Western Governors Ass'n Seeks to Undo Endangered Species Act

© Ian Kennedy

At the Western Governors' Association’s biannual meeting in Whitefish, Montana today, the governors passed a resolution that would undermine the Endangered Species Act—one of our nation’s most important laws.

The governors claim they "applaud the principles and intent" of the Act and simply want to "improve" it. But they – and we – know that amending the law in the current political climate would incur significant harm on imperiled species and, likely, lead many to disappear forever. Indeed, the resolution prioritizes delisting of species over listing; seeks to prevent judicial challenges of ESA decisions; suggests reducing critical habitat for species; would put states in charge of endangered species protection, despite that many have neither the resources nor the desire to do so; proposes eliminating statutory deadlines for findings under the ESA; and takes issue with the precautionary principle on which listing decisions must be based if we hope to save species in time.
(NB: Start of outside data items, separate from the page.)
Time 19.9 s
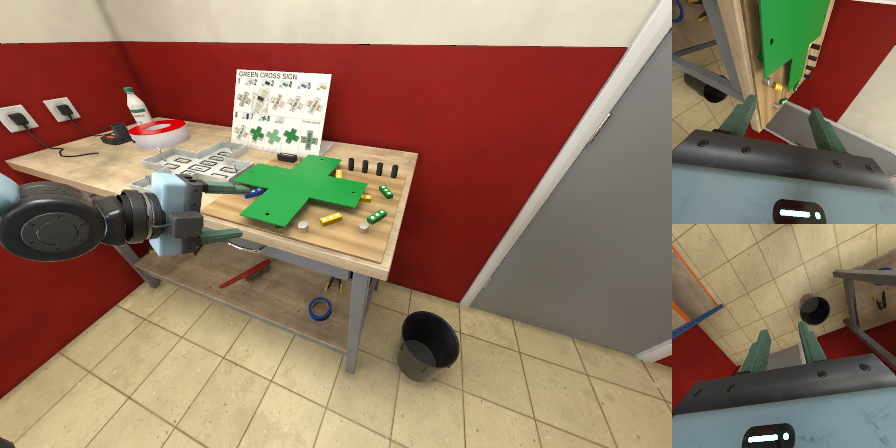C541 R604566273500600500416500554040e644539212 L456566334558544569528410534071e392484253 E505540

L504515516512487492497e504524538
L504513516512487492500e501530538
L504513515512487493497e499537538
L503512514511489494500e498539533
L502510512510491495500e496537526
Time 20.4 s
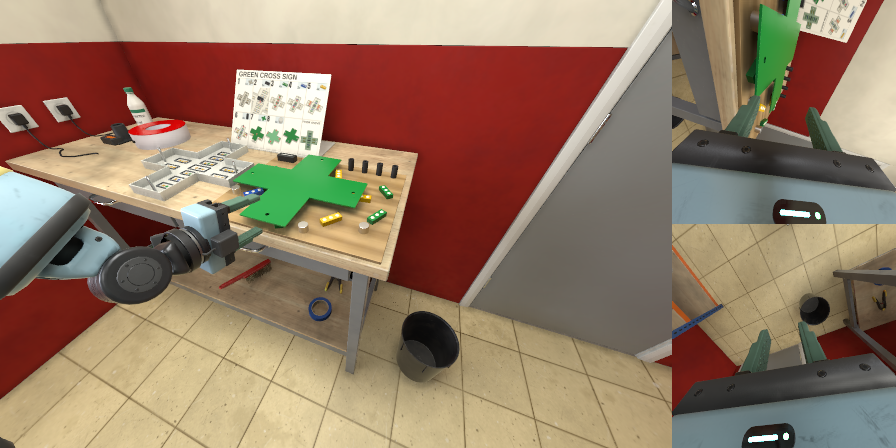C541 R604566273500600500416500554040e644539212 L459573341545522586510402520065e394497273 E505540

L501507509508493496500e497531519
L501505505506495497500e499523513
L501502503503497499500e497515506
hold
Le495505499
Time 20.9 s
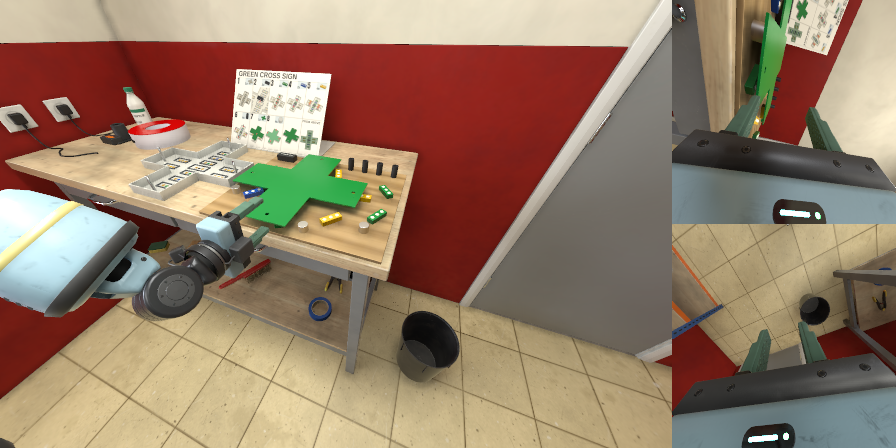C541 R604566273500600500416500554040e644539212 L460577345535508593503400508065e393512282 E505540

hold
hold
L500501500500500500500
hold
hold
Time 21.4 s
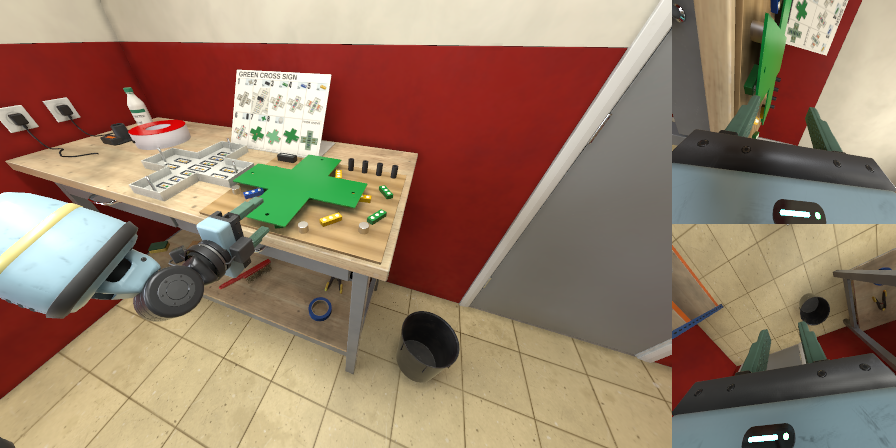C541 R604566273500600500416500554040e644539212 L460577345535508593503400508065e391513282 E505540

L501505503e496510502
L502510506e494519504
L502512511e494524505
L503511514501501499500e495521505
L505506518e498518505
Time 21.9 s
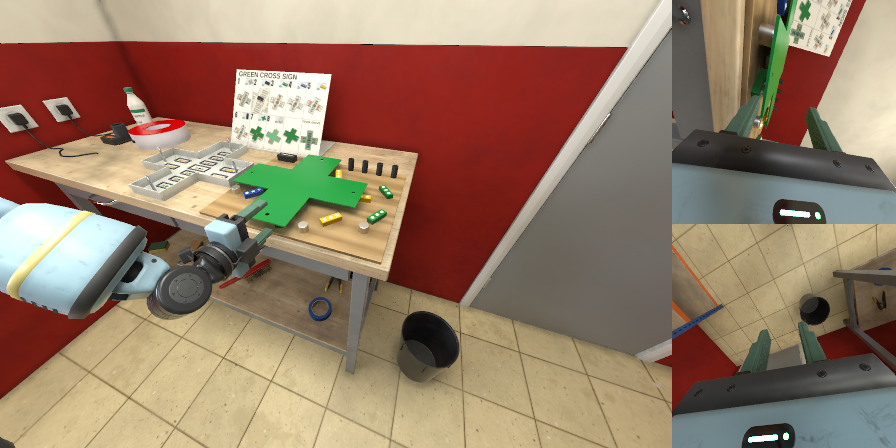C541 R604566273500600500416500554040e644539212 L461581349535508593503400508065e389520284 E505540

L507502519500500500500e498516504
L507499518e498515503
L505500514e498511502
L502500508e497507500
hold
Indeed, since 2015, federal legislators have introduced over 150 legislative proposals that would severely undermine the conservation of threatened and endangered species under the Endangered Species Act. This is despite that the Act enjoys broad bipartisan support, with 94% of self-identified liberals, 94% of self-identified moderates, and 82% of self-identified conservatives supporting the Act in a 2015 Tulchin Research poll. Similarly, in a 2017 poll conducted by Hart Research, approximately 75% of respondents who identified as swing voters opposed dismantling protections for at-risk wildlife. It’s also a remarkably effective law, with a success rate of more than 99%!

Fortunately, some Western governors recognize the Endangered Species Act's importance and voted against the damaging resolution. California’s Governor Jerry Brown (D) even wrote a letter to the WGA saying that “California does not support Congressional action on the Endangered Species Act” because the current Congressional climate “will not result in good conservation policy.”

There’s no doubt that Sen. John Barrasso (R-WY), Chair of the Senate Committee on Environment and Public Works, and Rep. Rob Bishop (R-UT), Chair of the House Natural Resources Committee, will use the WGA resolution as a roadmap for imminent federal legislation gutting the Endangered Species Act. But those efforts will harm the Western landscapes and economies they claim to protect. The genius of the Endangered Species Act is in the approach; not only does it prevent the extinction of individual species, but it also protects the ecosystems on which those species depend. We plan to keep it that way.